Given an arbitrary javascript object, this library encodes it using only JSON-safe data types. Tools for decoding the data are provided too.
This enables serializing/deserializing objects that JSON.stringify
cannot handle.
Contents:
- Support encoding circular / cyclic references among objects.
- Preserve as much detail as feasible about every type of javascript object.
- Even if decoding to an equivalent object will be impossible, consumers should still be able to access as much information as possible about what the original object was like.
- Be safe for automated tooling to inject at arbitrary points in a program without changing the program's behavior.
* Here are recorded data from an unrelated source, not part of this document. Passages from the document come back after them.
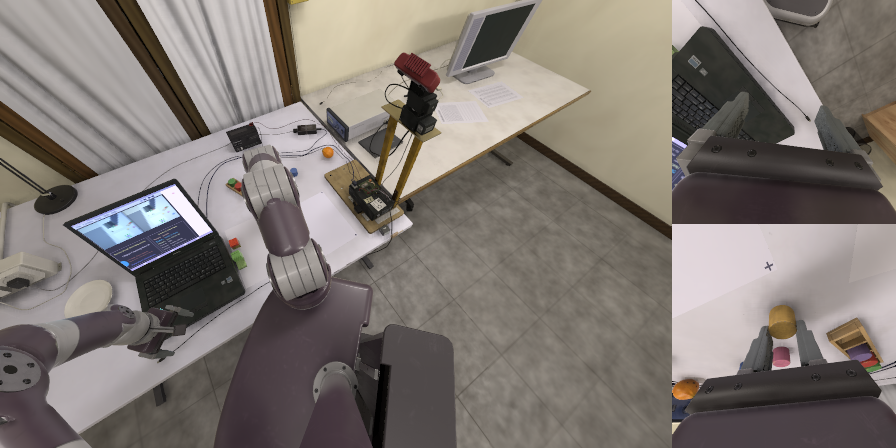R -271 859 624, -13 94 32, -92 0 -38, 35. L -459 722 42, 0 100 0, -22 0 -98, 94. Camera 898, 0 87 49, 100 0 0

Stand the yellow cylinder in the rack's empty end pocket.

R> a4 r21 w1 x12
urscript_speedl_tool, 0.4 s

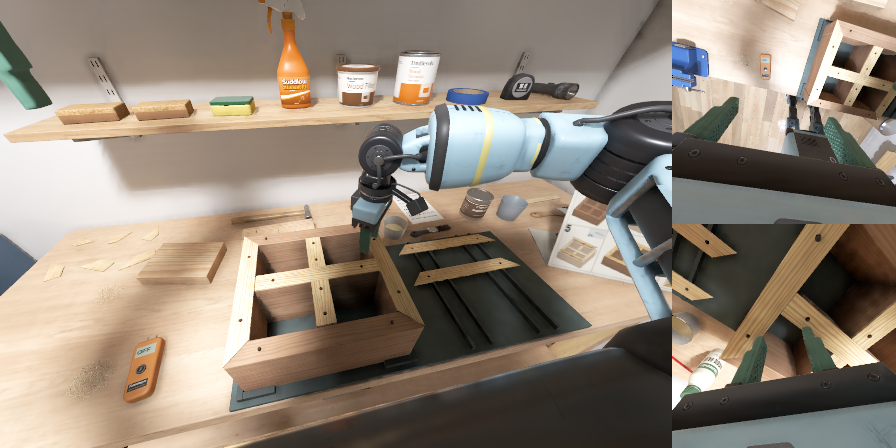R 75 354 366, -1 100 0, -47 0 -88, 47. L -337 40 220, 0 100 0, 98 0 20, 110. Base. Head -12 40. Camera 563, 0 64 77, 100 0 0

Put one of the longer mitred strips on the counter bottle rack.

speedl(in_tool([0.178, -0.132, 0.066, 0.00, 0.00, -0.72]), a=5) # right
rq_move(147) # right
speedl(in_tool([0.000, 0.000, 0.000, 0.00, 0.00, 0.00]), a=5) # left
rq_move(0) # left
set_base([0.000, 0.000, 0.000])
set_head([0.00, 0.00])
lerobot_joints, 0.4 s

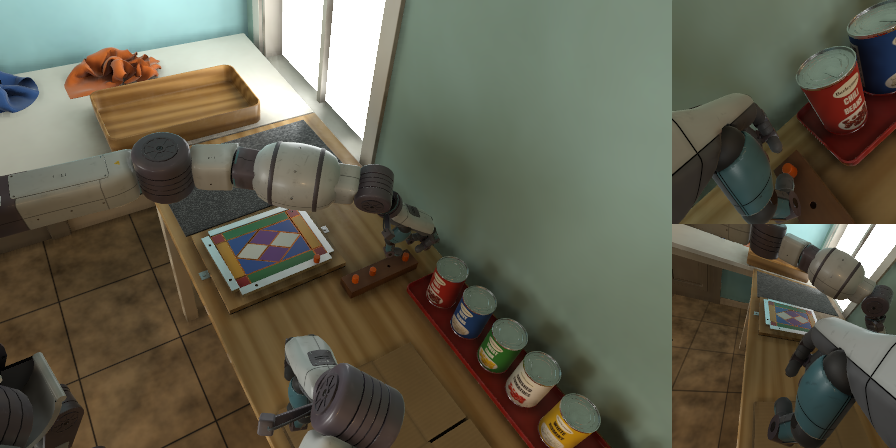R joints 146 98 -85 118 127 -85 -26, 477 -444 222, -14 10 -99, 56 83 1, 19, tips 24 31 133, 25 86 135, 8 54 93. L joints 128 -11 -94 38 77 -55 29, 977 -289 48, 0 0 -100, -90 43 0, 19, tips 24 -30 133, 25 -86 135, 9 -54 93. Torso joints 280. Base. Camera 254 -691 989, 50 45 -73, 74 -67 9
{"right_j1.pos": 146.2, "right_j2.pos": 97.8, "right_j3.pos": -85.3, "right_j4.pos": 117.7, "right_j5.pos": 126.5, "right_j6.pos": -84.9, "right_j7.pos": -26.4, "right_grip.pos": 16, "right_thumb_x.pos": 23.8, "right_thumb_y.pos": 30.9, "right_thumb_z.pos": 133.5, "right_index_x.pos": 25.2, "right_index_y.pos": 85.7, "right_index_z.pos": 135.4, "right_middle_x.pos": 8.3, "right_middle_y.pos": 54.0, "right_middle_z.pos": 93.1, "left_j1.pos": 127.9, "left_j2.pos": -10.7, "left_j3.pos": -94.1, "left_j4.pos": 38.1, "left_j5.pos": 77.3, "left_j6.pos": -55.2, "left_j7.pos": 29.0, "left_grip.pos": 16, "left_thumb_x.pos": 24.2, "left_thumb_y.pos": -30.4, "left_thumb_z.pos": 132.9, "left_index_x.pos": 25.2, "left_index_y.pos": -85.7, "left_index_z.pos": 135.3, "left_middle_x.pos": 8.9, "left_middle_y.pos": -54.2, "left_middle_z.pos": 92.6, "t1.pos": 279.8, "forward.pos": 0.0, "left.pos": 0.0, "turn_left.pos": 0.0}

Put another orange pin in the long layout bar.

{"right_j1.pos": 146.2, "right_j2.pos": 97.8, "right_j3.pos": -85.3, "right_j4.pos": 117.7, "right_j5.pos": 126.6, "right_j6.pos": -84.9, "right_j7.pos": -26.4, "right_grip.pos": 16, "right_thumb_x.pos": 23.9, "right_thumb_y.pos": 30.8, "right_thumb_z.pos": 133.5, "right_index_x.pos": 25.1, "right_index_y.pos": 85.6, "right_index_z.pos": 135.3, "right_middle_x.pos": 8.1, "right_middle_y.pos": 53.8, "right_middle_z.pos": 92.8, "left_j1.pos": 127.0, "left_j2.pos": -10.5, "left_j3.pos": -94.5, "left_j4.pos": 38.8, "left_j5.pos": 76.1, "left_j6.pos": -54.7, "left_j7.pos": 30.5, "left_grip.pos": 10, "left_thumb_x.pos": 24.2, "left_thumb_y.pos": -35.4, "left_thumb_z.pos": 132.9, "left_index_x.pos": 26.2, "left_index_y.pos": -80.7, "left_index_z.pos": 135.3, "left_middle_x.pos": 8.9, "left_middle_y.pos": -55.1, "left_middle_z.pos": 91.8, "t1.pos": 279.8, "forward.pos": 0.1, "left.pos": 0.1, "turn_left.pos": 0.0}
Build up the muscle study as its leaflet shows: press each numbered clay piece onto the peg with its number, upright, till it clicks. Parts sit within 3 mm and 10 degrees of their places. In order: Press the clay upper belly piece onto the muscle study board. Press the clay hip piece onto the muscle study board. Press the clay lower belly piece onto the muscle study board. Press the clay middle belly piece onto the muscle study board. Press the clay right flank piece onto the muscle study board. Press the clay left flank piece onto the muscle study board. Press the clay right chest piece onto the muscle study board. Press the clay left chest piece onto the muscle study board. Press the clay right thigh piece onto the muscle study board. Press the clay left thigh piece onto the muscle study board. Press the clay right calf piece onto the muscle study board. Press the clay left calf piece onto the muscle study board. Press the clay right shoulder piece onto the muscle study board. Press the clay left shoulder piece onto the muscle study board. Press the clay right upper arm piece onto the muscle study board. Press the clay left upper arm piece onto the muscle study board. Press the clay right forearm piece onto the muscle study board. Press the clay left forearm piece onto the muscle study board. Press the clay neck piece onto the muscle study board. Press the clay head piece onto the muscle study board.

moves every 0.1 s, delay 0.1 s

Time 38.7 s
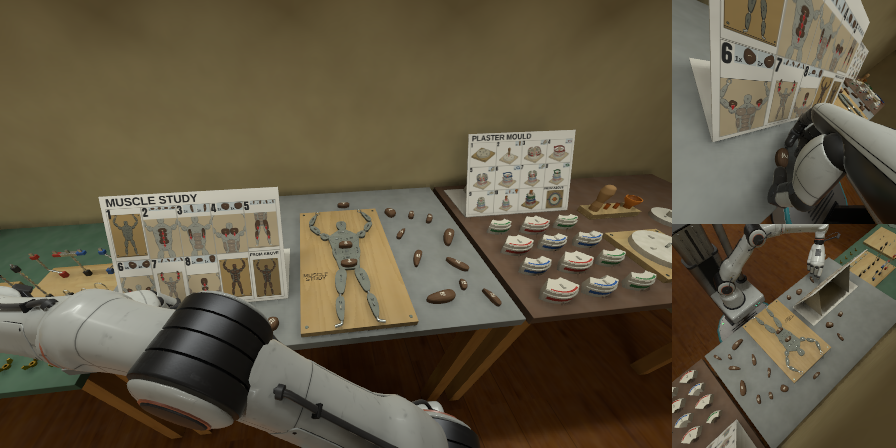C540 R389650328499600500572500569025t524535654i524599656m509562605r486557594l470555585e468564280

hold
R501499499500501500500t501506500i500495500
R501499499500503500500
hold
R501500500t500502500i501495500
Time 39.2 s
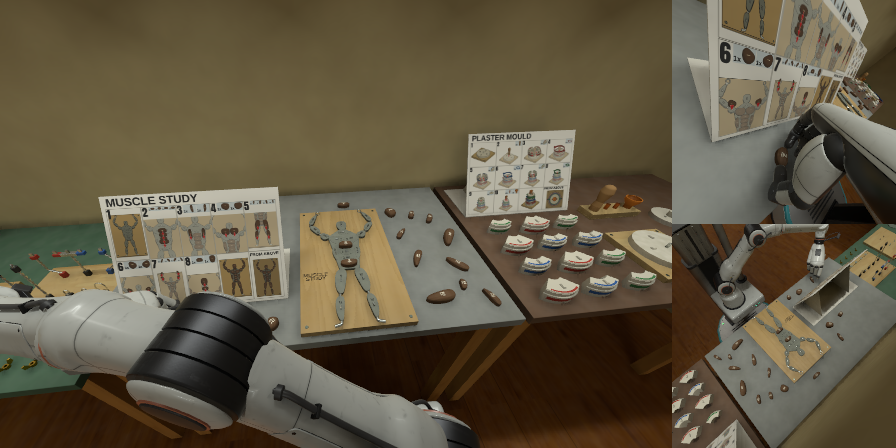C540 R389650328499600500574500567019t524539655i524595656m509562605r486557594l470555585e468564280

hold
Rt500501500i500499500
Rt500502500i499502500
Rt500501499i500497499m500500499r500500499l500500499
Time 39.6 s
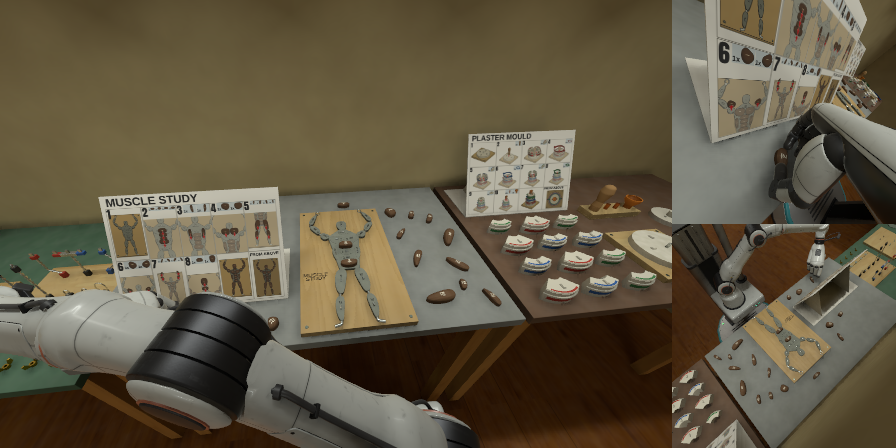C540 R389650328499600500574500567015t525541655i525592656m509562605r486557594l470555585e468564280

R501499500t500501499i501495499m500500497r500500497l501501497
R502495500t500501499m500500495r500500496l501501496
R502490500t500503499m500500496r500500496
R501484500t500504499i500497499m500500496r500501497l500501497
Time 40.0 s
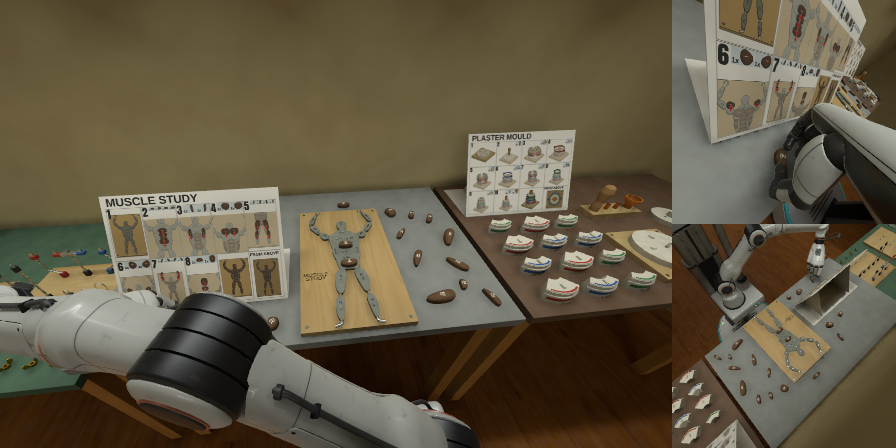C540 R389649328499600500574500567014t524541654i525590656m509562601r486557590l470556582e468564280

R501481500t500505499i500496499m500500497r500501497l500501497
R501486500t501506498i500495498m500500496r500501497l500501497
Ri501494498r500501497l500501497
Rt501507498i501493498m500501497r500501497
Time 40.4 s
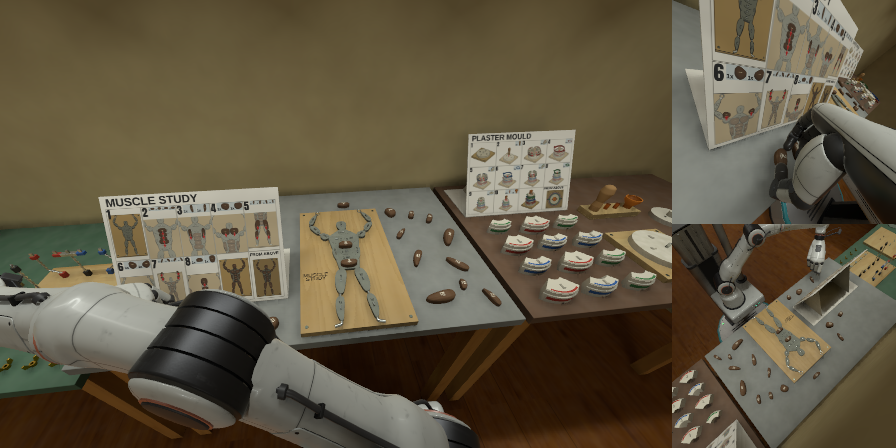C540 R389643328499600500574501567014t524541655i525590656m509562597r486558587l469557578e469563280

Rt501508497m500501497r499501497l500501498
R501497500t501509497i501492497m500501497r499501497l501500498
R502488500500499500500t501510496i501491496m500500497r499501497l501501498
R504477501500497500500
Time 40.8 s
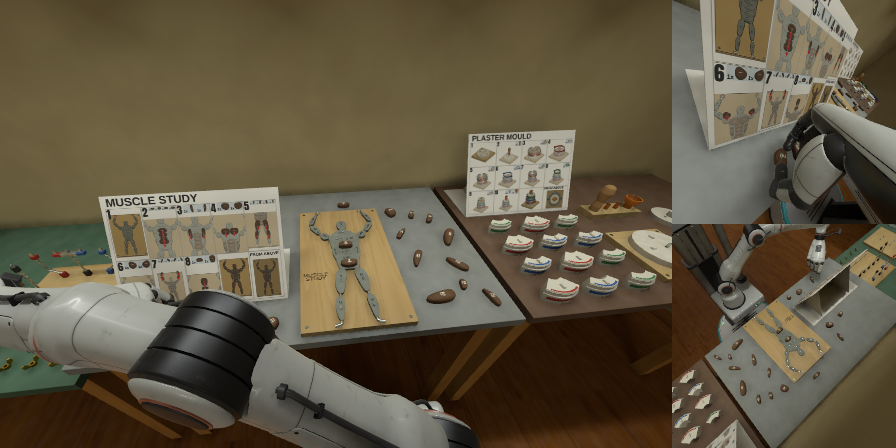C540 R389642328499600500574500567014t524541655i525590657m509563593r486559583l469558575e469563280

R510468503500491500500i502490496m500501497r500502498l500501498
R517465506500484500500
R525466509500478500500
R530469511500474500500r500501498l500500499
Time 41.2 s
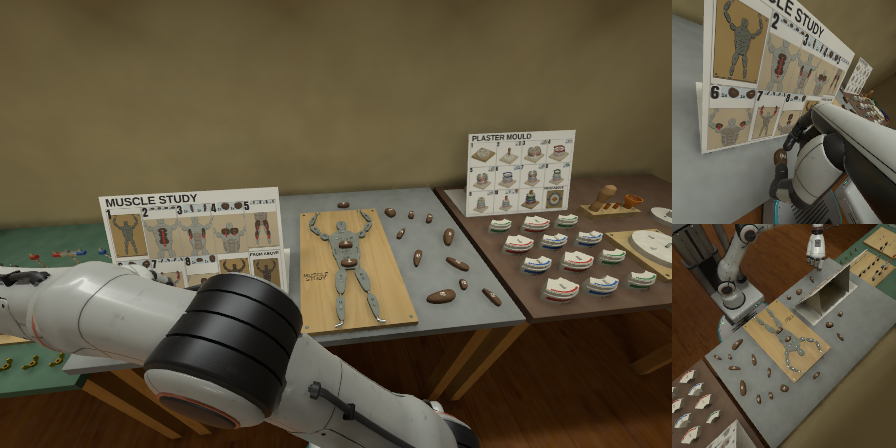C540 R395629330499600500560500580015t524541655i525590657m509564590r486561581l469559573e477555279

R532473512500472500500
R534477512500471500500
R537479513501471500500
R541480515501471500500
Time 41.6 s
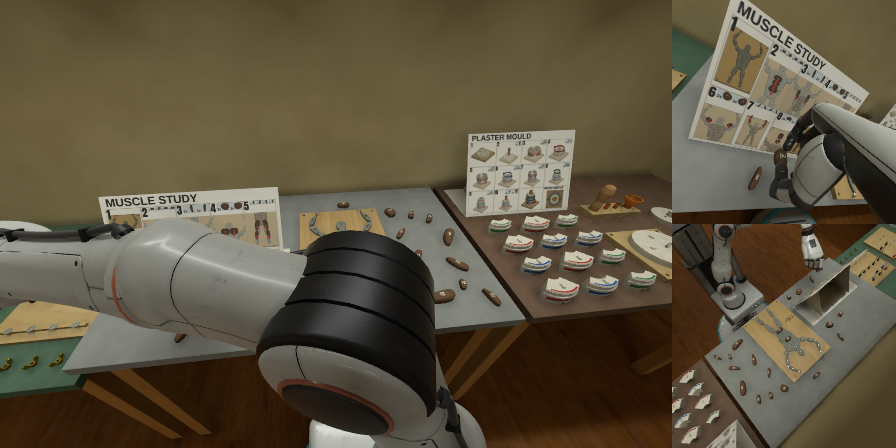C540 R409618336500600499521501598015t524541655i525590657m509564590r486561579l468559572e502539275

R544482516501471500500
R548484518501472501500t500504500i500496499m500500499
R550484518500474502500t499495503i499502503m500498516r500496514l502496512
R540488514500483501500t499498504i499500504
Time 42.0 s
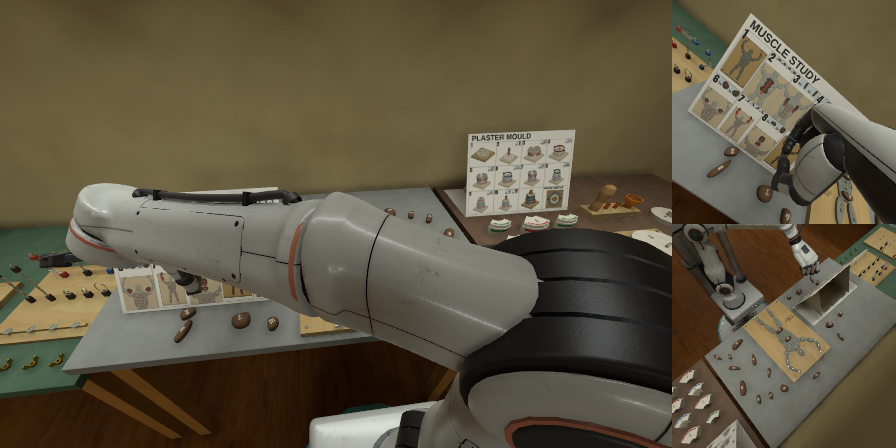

- Therefore, property getters will not be called unless they are built-in parts of javascript that do not have side effects. (But the existence of the getter, and its function object, will be encoded.)
- As noted in the limitations section, this goal is not necessarily achieved for
Proxy
objects.
- If desired, encode information about an object's identity.
- Enables determining whether two encoded objects (whether they are otherwise identical or not) originated from the same in-memory object or not.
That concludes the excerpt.